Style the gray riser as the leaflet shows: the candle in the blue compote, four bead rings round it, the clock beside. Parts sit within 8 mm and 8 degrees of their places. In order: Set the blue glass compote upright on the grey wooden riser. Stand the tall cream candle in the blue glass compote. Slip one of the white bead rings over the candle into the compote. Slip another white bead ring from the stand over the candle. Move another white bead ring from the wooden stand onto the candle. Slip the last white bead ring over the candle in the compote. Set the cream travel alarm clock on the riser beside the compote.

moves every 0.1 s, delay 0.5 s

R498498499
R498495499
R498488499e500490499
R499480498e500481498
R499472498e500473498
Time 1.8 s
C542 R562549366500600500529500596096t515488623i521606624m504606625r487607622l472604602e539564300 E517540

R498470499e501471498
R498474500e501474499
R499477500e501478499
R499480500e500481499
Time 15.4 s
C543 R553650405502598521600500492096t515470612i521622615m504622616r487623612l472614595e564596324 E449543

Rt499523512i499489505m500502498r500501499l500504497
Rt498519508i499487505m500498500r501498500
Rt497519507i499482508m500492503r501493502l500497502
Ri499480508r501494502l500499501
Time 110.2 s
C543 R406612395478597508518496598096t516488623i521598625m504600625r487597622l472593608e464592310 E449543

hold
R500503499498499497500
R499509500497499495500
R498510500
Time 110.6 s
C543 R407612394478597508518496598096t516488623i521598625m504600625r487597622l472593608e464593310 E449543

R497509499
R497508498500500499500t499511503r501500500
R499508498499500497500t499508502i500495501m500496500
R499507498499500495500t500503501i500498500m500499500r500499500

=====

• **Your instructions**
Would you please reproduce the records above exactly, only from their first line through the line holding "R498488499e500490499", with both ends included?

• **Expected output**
Style the gray riser as the leaflet shows: the candle in the blue compote, four bead rings round it, the clock beside. Parts sit within 8 mm and 8 degrees of their places. In order: Set the blue glass compote upright on the grey wooden riser. Stand the tall cream candle in the blue glass compote. Slip one of the white bead rings over the candle into the compote. Slip another white bead ring from the stand over the candle. Move another white bead ring from the wooden stand onto the candle. Slip the last white bead ring over the candle in the compote. Set the cream travel alarm clock on the riser beside the compote.

moves every 0.1 s, delay 0.5 s

R498498499
R498495499
R498488499e500490499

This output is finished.